My Lords, is the Minister aware that the press conference in Paris last week given by United Nations bureaucrats in this area bore very little relation to the careful conclusions of the scientists themselves as manifested in the report, which is there in summary form for policy makers and anybody else to read? What the scientists say—

My Lords, is the Minister aware that what the scientists say does not determine what is sensible economic policy? That is the big question in this area. Finally, may I congratulate the Government on their insincerity on this issue, in making it quite clear by their actions that they do not actually mean what they say about this?

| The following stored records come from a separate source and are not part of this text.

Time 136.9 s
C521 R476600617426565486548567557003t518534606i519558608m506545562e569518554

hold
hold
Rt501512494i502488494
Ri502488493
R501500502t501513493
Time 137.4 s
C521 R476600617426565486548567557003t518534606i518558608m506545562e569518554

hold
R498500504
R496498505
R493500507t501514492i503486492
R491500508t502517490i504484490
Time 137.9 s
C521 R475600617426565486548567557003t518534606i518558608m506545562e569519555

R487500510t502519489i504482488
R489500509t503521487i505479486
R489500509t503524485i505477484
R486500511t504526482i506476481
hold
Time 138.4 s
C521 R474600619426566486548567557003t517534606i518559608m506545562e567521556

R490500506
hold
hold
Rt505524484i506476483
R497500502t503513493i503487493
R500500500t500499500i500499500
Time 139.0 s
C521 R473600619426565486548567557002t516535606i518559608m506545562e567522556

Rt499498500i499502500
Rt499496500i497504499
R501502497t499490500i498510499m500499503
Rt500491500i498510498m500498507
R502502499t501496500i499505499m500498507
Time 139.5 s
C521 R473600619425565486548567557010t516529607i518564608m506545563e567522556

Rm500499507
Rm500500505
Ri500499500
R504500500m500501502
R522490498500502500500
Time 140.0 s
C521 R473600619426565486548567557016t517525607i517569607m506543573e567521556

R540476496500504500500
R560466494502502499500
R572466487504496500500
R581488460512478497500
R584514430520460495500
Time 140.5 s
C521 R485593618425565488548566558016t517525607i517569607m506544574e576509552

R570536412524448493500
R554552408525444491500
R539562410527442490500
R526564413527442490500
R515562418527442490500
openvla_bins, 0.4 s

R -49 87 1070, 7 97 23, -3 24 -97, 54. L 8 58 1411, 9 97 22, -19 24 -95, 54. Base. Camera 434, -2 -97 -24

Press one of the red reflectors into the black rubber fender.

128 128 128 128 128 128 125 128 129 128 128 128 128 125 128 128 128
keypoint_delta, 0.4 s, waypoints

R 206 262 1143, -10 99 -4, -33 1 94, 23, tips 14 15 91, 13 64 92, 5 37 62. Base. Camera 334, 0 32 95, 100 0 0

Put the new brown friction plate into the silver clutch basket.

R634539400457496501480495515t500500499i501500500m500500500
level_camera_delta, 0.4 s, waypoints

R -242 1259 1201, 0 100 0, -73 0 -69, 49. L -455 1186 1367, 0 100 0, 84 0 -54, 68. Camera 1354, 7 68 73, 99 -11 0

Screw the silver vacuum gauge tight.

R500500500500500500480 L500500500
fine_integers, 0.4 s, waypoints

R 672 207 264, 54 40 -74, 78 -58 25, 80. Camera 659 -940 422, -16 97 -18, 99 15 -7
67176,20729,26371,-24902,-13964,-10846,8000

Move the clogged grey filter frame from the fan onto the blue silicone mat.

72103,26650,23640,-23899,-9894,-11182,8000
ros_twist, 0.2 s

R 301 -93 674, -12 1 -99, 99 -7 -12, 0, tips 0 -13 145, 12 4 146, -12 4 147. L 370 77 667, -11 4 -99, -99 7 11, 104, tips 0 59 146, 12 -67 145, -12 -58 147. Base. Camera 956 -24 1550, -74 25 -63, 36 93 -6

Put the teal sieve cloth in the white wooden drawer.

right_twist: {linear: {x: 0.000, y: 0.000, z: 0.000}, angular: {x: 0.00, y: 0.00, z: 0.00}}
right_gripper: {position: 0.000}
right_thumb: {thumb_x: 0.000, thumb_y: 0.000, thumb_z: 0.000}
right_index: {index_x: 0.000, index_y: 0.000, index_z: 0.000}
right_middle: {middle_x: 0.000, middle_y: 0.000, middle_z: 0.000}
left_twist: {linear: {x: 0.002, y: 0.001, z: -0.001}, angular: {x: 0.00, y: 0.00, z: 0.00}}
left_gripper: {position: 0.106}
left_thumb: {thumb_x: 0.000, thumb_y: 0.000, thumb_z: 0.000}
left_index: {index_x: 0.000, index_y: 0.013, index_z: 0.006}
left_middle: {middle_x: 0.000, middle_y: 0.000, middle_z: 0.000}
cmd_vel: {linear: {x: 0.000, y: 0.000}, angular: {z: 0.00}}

My Lords, the noble Lord himself was present at a counter-report by the Fraser Institute which, according to Wikipedia, is a reactionary conservative think-tank based in Canada. That report, published yesterday, which the noble Lord endorsed, misrepresents the international panel’s conclusions, selectively quotes from the report and distorts the evidence by presenting it out of context without any recognition whatever of the full breadth of the analysis. I can give examples to back up every one of those assertions if required.

My Lords, one area that the Paris meeting emphasised was the warming of the oceans and the accelerating rise of sea levels. When will the Government start to put together and present a strategy to the House on adaptation, especially in relation to sea defences, particularly given the fact that we have extreme weather events? However successful we are in reducing emissions, we will have rising sea levels for several years to come.

My Lords, indeed we are, and an awful lot of work is being done by CEFAS, the laboratory agency of Defra, on rising sea levels to know where to place defences so that they can be effective. It is not necessarily the case that all sea defences can be effective. There is evidence in the report published last week showing potential rises in sea levels that are going to cause catastrophic problems for people around the world. Those problems are not just for one Government to deal with; they are intergovernmental. There will clearly have to be sea defences as well as organised movements of population.

My Lords, on that point, have the Government taken into account what the Stern report and this international panel of experts have said about the danger of tidal surges—not least the consequences for London, the public transportation system in London and the Thames barrier?

My Lords, I am not au fait with updates on the Thames barrier, but it has probably been used a lot more than was planned. Work is in hand longer term on reinforcing the Thames barrier because, on the evidence of the Stern report and the report issued last week, it will not do the job that will need to be done. The position is much more serious now.